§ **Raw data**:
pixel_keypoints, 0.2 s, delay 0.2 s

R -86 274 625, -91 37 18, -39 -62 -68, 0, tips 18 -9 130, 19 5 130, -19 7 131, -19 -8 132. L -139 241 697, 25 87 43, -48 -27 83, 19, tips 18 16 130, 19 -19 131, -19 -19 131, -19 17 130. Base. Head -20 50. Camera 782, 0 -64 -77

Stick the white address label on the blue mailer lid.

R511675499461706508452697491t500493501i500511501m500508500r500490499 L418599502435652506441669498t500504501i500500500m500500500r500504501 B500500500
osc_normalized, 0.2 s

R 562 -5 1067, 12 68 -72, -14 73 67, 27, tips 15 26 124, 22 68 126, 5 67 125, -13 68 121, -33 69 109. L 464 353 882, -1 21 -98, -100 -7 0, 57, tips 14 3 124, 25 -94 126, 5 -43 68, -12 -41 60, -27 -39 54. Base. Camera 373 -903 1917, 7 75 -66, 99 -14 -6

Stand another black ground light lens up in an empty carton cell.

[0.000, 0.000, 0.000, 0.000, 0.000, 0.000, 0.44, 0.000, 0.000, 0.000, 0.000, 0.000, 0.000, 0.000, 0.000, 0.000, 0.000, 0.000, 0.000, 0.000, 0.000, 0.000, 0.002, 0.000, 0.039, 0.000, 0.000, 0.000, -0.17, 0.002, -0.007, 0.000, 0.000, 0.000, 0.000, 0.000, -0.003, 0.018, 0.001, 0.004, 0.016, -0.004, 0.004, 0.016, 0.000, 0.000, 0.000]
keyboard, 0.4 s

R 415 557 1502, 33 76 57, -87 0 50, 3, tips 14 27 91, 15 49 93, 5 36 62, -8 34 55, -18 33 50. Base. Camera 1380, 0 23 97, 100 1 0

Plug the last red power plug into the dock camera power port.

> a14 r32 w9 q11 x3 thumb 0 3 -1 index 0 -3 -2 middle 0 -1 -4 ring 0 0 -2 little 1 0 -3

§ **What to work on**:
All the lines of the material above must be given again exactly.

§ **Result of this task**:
pixel_keypoints, 0.2 s, delay 0.2 s

R -86 274 625, -91 37 18, -39 -62 -68, 0, tips 18 -9 130, 19 5 130, -19 7 131, -19 -8 132. L -139 241 697, 25 87 43, -48 -27 83, 19, tips 18 16 130, 19 -19 131, -19 -19 131, -19 17 130. Base. Head -20 50. Camera 782, 0 -64 -77

Stick the white address label on the blue mailer lid.

R511675499461706508452697491t500493501i500511501m500508500r500490499 L418599502435652506441669498t500504501i500500500m500500500r500504501 B500500500
osc_normalized, 0.2 s

R 562 -5 1067, 12 68 -72, -14 73 67, 27, tips 15 26 124, 22 68 126, 5 67 125, -13 68 121, -33 69 109. L 464 353 882, -1 21 -98, -100 -7 0, 57, tips 14 3 124, 25 -94 126, 5 -43 68, -12 -41 60, -27 -39 54. Base. Camera 373 -903 1917, 7 75 -66, 99 -14 -6

Stand another black ground light lens up in an empty carton cell.

[0.000, 0.000, 0.000, 0.000, 0.000, 0.000, 0.44, 0.000, 0.000, 0.000, 0.000, 0.000, 0.000, 0.000, 0.000, 0.000, 0.000, 0.000, 0.000, 0.000, 0.000, 0.000, 0.002, 0.000, 0.039, 0.000, 0.000, 0.000, -0.17, 0.002, -0.007, 0.000, 0.000, 0.000, 0.000, 0.000, -0.003, 0.018, 0.001, 0.004, 0.016, -0.004, 0.004, 0.016, 0.000, 0.000, 0.000]
keyboard, 0.4 s

R 415 557 1502, 33 76 57, -87 0 50, 3, tips 14 27 91, 15 49 93, 5 36 62, -8 34 55, -18 33 50. Base. Camera 1380, 0 23 97, 100 1 0

Plug the last red power plug into the dock camera power port.

> a14 r32 w9 q11 x3 thumb 0 3 -1 index 0 -3 -2 middle 0 -1 -4 ring 0 0 -2 little 1 0 -3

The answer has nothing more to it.